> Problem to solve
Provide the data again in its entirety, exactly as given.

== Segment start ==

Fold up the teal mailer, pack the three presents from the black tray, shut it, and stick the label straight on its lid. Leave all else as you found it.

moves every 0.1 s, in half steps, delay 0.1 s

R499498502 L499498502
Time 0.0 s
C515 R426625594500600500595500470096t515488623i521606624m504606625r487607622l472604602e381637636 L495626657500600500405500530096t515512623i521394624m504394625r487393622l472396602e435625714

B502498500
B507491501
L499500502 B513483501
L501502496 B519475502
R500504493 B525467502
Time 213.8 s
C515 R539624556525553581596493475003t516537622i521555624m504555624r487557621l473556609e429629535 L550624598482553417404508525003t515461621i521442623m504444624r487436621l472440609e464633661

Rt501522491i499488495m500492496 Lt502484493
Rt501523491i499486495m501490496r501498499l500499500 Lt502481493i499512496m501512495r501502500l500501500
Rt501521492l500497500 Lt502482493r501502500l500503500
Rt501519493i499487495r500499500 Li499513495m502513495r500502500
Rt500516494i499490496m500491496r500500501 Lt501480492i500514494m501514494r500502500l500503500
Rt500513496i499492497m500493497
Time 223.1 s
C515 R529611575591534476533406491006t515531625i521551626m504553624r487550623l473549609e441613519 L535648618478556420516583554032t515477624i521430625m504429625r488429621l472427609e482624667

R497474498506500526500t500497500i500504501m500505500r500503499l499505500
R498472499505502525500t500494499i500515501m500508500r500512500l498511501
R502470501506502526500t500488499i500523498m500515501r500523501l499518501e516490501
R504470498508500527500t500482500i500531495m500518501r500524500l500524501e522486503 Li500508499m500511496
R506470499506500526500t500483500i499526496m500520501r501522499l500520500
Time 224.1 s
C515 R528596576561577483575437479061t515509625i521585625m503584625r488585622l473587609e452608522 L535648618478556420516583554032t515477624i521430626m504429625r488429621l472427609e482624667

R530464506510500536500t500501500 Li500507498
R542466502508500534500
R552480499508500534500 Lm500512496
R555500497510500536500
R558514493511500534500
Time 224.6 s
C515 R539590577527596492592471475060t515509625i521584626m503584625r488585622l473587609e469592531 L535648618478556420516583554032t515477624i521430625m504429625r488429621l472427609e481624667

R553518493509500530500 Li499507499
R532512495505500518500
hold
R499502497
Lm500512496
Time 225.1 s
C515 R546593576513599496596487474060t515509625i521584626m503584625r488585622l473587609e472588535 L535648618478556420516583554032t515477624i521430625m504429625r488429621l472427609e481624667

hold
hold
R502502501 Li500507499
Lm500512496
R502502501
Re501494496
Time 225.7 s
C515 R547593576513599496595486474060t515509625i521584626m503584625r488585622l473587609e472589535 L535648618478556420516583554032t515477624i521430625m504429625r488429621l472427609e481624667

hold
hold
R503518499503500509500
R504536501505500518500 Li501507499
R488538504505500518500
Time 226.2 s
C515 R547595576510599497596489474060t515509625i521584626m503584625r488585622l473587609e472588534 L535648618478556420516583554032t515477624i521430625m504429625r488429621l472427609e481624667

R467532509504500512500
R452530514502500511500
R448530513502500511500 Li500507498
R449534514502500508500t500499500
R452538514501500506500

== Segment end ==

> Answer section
Fold up the teal mailer, pack the three presents from the black tray, shut it, and stick the label straight on its lid. Leave all else as you found it.

moves every 0.1 s, in half steps, delay 0.1 s

R499498502 L499498502
Time 0.0 s
C515 R426625594500600500595500470096t515488623i521606624m504606625r487607622l472604602e381637636 L495626657500600500405500530096t515512623i521394624m504394625r487393622l472396602e435625714

B502498500
B507491501
L499500502 B513483501
L501502496 B519475502
R500504493 B525467502
Time 213.8 s
C515 R539624556525553581596493475003t516537622i521555624m504555624r487557621l473556609e429629535 L550624598482553417404508525003t515461621i521442623m504444624r487436621l472440609e464633661

Rt501522491i499488495m500492496 Lt502484493
Rt501523491i499486495m501490496r501498499l500499500 Lt502481493i499512496m501512495r501502500l500501500
Rt501521492l500497500 Lt502482493r501502500l500503500
Rt501519493i499487495r500499500 Li499513495m502513495r500502500
Rt500516494i499490496m500491496r500500501 Lt501480492i500514494m501514494r500502500l500503500
Rt500513496i499492497m500493497
Time 223.1 s
C515 R529611575591534476533406491006t515531625i521551626m504553624r487550623l473549609e441613519 L535648618478556420516583554032t515477624i521430625m504429625r488429621l472427609e482624667

R497474498506500526500t500497500i500504501m500505500r500503499l499505500
R498472499505502525500t500494499i500515501m500508500r500512500l498511501
R502470501506502526500t500488499i500523498m500515501r500523501l499518501e516490501
R504470498508500527500t500482500i500531495m500518501r500524500l500524501e522486503 Li500508499m500511496
R506470499506500526500t500483500i499526496m500520501r501522499l500520500
Time 224.1 s
C515 R528596576561577483575437479061t515509625i521585625m503584625r488585622l473587609e452608522 L535648618478556420516583554032t515477624i521430626m504429625r488429621l472427609e482624667

R530464506510500536500t500501500 Li500507498
R542466502508500534500
R552480499508500534500 Lm500512496
R555500497510500536500
R558514493511500534500
Time 224.6 s
C515 R539590577527596492592471475060t515509625i521584626m503584625r488585622l473587609e469592531 L535648618478556420516583554032t515477624i521430625m504429625r488429621l472427609e481624667

R553518493509500530500 Li499507499
R532512495505500518500
hold
R499502497
Lm500512496
Time 225.1 s
C515 R546593576513599496596487474060t515509625i521584626m503584625r488585622l473587609e472588535 L535648618478556420516583554032t515477624i521430625m504429625r488429621l472427609e481624667

hold
hold
R502502501 Li500507499
Lm500512496
R502502501
Re501494496
Time 225.7 s
C515 R547593576513599496595486474060t515509625i521584626m503584625r488585622l473587609e472589535 L535648618478556420516583554032t515477624i521430625m504429625r488429621l472427609e481624667

hold
hold
R503518499503500509500
R504536501505500518500 Li501507499
R488538504505500518500
Time 226.2 s
C515 R547595576510599497596489474060t515509625i521584626m503584625r488585622l473587609e472588534 L535648618478556420516583554032t515477624i521430625m504429625r488429621l472427609e481624667

R467532509504500512500
R452530514502500511500
R448530513502500511500 Li500507498
R449534514502500508500t500499500
R452538514501500506500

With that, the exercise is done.